Her reward: While at the hospital on a call the next day, Lashonda saw them getting along and smiling.
Still, even the supportive Lichele acknowledged Lashonda will meet other people on the beat who might not be on board with her being on the force.
“I know she’s going to run across people, especially of the same race, saying that she’s a sellout,” Lichele said. It’s something Lashonda confirms has already happened.
Lashonda said she would hear barbs while she jogged on the streets during the police academy training that new recruits must go through after they’re hired.
She’s also met it on the job. On one call Lashonda responded to with several officers, a young black woman who was acting erratically told Lashonda that she was a “black b—-” and that had she not been hiding behind her badge, she would get beat up.
Usually, Lashonda doesn’t let comments like that get under her skin, but that particular incident did.
“I can honestly say she kind of got me upset a little bit. Like I didn’t do anything at all. I don’t understand why you’re attacking me,” Lashonda said.
While her dad sees how race plays a role in police-community relations, Lashonda said she doesn’t see color herself when it comes to her job.
“Race is not something that I really play into. It’s not that I don’t care about it at all, but it’s just that I feel like everyone’s human and we do certain things because that’s what your brain is telling you to do,” she said. “It has nothing to do with the color of your skin or where you come from.”
The SPD has been trying to recruit more officers of color — with only modest success. The latest class of police recruits was more diverse, but Lashonda’s father still voices doubts. He believes police departments hire people of color just to cover themselves.
“Sometimes they just put you in there, just to put you in there to say they got a black officer in the group. Not even if you’re a good officer or not, just because you’re black, so they don’t get no grief about anything,” Ricardo said.
Now that she’s on the force, Ricardo fears Lashonda will change and eventually bond with other cops behind the “blue wall,” where officers cover for one another and may conceal wrongdoing.
“I’m not saying she’s a bad person or that she’s going to want to be a corrupt cop, but when you’re in that position, sometimes the rookie cop just wants to keep his mouth shut and don’t tell on nobody at all,” Ricardo said.
Lashonda is determined that won’t be the case.
“I’m not going to change.
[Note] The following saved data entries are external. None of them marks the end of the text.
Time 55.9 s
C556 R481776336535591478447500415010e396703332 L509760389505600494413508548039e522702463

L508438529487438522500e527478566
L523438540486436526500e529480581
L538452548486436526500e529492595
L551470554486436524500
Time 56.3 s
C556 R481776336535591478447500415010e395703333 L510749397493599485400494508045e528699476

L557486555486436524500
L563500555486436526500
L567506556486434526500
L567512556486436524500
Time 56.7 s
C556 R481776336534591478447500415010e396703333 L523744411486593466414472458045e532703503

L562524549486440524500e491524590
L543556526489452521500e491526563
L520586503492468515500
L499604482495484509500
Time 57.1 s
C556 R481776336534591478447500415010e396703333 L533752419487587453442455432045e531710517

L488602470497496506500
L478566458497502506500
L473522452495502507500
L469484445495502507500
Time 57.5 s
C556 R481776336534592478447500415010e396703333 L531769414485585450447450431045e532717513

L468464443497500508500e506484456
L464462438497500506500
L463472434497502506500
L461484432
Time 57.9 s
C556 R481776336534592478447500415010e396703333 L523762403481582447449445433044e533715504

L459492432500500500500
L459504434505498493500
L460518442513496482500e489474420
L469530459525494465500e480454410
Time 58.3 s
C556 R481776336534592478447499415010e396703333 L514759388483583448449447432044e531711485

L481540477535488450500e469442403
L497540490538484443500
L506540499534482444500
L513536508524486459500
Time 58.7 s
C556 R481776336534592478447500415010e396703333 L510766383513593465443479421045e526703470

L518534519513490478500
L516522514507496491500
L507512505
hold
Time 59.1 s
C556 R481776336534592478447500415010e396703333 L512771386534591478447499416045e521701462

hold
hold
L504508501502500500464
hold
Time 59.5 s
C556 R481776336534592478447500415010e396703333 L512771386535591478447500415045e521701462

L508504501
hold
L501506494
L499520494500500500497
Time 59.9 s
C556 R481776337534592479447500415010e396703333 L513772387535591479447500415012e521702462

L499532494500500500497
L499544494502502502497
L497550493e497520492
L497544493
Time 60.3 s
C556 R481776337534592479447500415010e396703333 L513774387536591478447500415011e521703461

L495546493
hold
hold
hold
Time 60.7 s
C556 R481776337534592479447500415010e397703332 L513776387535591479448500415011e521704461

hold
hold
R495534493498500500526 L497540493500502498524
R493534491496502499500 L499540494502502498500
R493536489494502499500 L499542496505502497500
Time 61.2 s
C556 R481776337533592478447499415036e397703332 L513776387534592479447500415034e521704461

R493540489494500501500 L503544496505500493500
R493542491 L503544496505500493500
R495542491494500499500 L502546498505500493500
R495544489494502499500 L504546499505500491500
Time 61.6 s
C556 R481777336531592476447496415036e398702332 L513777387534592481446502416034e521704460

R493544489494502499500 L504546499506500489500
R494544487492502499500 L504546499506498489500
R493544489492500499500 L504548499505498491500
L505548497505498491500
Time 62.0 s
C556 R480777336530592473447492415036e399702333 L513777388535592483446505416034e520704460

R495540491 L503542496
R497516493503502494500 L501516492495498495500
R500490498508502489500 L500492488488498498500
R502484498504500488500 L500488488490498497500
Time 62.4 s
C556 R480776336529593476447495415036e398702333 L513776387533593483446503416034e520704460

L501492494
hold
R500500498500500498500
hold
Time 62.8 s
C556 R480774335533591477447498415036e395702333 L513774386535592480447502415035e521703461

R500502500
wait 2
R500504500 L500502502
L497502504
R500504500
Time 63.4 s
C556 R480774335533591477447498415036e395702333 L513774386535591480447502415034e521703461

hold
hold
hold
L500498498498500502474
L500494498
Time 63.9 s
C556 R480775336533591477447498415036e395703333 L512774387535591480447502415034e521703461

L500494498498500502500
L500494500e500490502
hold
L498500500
Some people are influenced by the people that are around them,” she said. “But I feel like I influence people around me.”
Ricardo said he’s already seen some slight changes in her, though. He said Lashonda now operates on a very strict schedule, though Lashonda said she’s always been that way.
Her mom defends her, saying that’s just the way she was trained at the academy. Lichele sometimes has to bring her back down to earth — like the time Lashonda rousted her little sister from bed.
“She came in waking up her little sister, like ‘Hey, you got seven minutes because we got to be A, B and X, Y, Z.’ I understand that this is the way y’all work, but we don’t do that in here,” Lichele said.
But Lichele has more hope than worry.
She said she knows Lashonda will continue to make an imprint on the Syracuse community.
“I think with her personality and especially her being in the same area, after awhile she’s going to get to know these people and they’re going to get to know her,” she said. “So of course in the beginning they’re going to be resistant. (But) once they get to know her, they’ll actually be looking for her.”